Personal information
- Nationality: Kenyan
- Born: 8 February 2000 (age 26)

Sport
- Sport: Running
- Event: 800 metres

Achievements and titles
- Personal best: 800 m: 1:58.79 (Nairobi 2019)

Medal record
Women's athletics
World Youth Championships
| Gold medal – first place | 2017 Nairobi | 800 m |

= Jackline Wambui =

Kenyan middle-distance runner

Jackline Wambūi (born 8 February 2000) is a Kenyan middle-distance runner who competes in the 800 metres event.

Wambūi won the gold medal in the 800 meters at the 2017 IAAF World U18 Championships in Nairobi. The following year, she finished eighth at the 2018 IAAF World U20 Championships in Tampere. In April 2019, she won the African Junior Championships in Abidjan, and then in August won the Kenyan National Championships.

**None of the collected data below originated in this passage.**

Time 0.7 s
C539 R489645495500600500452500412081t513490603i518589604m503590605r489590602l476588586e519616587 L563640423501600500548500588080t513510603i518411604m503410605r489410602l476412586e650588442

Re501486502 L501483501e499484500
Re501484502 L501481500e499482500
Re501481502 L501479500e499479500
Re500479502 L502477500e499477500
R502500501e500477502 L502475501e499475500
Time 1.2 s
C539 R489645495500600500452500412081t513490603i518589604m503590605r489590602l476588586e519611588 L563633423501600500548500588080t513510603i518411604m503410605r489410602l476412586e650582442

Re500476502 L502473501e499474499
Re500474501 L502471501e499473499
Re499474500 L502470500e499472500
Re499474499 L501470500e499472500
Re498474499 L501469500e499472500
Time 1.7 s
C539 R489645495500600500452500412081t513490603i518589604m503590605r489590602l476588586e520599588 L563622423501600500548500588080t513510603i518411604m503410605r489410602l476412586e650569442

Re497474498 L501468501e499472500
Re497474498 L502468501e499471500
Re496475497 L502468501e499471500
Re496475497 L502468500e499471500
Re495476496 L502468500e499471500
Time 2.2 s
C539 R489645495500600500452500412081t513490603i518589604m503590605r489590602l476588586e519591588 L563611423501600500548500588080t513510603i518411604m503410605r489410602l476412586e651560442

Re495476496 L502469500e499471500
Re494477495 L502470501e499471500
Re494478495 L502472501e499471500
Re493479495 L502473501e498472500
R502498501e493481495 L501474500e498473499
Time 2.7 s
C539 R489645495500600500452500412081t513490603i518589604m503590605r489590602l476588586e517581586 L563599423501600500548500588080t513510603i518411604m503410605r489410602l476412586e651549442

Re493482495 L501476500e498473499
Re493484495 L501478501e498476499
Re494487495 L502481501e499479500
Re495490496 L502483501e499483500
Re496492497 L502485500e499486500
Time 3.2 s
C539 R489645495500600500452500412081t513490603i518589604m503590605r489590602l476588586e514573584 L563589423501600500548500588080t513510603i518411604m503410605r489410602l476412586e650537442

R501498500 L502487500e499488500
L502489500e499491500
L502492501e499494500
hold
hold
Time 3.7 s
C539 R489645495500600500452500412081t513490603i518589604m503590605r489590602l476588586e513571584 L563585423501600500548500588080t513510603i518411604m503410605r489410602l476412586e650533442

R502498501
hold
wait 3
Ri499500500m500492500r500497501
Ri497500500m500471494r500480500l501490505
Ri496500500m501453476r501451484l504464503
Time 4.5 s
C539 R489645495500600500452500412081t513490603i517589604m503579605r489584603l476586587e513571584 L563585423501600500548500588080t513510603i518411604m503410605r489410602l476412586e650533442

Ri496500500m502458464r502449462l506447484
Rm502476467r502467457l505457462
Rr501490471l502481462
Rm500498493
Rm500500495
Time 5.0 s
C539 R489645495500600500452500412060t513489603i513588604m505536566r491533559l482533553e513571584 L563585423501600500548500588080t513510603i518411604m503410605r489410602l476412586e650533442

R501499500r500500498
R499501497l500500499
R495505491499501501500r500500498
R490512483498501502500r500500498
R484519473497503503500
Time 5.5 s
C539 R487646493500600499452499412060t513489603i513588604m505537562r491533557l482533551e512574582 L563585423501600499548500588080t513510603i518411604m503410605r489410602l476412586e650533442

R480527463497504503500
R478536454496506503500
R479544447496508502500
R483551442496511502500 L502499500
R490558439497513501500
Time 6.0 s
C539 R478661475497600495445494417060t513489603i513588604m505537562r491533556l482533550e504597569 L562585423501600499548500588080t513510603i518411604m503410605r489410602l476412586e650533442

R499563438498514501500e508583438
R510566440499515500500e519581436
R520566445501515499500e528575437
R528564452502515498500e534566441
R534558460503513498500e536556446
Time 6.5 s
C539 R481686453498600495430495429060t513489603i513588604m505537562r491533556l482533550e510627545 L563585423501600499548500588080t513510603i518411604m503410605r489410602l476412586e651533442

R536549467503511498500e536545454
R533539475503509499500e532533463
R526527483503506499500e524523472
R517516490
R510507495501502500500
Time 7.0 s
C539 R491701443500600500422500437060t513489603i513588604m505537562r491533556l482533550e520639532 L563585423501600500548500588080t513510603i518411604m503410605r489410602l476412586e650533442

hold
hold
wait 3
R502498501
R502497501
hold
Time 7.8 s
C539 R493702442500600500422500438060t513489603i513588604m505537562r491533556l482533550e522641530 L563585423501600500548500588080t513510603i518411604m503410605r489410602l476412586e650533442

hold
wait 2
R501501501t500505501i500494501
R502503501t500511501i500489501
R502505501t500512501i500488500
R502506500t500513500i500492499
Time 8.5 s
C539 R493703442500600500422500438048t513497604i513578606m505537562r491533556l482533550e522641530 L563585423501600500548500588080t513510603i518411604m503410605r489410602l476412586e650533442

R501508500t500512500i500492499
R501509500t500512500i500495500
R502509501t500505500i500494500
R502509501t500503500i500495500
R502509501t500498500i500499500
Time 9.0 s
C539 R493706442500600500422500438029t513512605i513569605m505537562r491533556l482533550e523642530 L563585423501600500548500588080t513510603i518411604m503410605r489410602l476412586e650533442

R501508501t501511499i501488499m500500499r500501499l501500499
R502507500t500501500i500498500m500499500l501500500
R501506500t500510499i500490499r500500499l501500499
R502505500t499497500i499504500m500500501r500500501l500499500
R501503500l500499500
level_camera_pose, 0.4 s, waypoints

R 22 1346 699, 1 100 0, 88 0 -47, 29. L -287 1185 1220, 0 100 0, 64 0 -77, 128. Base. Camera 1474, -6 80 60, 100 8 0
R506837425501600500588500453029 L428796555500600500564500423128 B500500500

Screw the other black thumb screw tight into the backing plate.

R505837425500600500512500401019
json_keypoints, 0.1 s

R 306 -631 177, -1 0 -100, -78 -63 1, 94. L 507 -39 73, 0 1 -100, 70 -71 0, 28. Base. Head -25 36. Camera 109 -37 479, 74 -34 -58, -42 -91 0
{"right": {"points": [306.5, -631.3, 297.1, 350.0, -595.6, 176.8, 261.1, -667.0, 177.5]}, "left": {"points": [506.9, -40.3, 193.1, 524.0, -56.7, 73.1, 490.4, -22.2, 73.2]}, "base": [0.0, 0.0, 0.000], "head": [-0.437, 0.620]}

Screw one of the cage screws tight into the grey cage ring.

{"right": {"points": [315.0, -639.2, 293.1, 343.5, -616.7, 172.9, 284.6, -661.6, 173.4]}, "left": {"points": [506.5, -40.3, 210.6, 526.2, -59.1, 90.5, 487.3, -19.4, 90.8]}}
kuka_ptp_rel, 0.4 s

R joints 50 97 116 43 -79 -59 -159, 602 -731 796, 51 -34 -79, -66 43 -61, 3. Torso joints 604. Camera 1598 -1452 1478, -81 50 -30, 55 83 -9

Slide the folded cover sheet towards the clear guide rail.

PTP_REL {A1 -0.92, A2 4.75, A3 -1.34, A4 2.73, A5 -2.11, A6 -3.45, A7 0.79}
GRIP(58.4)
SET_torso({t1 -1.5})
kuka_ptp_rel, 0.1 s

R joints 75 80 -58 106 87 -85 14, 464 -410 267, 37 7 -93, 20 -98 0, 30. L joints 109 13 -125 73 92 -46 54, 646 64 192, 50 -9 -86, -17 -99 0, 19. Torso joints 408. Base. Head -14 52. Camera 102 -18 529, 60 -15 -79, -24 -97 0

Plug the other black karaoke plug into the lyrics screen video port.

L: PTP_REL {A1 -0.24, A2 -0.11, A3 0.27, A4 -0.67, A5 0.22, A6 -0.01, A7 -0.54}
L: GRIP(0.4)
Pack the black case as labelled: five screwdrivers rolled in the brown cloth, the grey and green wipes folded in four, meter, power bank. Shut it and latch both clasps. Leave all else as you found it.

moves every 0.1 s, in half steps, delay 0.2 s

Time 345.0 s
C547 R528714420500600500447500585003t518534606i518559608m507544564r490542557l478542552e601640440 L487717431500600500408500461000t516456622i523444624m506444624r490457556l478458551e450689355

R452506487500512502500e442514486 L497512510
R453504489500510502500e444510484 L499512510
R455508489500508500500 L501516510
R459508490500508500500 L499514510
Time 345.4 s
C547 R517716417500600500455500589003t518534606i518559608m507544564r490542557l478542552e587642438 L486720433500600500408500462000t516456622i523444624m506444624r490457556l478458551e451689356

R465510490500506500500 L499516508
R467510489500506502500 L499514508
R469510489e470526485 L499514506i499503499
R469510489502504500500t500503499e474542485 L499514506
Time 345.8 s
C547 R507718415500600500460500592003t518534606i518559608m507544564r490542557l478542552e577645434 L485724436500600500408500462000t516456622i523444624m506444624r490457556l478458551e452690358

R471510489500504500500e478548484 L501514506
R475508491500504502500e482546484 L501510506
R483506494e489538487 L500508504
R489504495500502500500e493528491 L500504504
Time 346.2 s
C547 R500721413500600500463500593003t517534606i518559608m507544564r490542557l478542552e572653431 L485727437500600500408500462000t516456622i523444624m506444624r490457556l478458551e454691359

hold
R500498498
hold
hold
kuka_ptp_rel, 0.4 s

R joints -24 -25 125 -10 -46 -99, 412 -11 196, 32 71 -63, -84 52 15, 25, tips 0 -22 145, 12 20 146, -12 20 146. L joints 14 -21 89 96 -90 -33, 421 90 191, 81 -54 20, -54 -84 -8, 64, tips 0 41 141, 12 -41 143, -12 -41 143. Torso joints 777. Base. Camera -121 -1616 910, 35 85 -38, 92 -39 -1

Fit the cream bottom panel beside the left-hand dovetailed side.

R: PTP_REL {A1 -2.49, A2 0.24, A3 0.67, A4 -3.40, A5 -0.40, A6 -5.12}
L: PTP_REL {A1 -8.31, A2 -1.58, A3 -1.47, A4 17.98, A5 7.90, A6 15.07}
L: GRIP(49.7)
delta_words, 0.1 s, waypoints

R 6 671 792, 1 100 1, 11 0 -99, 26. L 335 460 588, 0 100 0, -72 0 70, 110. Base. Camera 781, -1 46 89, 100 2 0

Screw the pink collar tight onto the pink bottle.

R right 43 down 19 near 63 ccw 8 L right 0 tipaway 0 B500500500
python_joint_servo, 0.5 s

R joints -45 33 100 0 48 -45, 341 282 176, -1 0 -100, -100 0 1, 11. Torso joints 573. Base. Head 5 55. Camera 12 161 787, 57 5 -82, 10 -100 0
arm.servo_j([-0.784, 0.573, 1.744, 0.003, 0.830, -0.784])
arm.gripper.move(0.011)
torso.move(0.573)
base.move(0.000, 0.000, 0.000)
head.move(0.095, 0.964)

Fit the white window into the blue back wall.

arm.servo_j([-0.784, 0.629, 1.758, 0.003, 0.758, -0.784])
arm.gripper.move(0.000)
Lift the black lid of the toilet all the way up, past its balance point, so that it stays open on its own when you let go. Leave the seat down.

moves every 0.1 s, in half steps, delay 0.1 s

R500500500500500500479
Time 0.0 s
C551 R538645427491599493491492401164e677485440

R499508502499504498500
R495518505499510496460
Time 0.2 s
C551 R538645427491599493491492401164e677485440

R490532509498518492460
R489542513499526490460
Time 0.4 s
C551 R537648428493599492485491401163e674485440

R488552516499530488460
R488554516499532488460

She withdrew from the 2019 IAAF World Athletics Championships after not taking a mandatory testosterone level test. In 2024, World Athletics filed a CAS case against Wambūi and the Anti-Doping Agency of Kenya related to the violation.

Her personal best for the 800m is 1:58.79, set at Nyayo National Stadium, Nairobi, on 13 September 2019.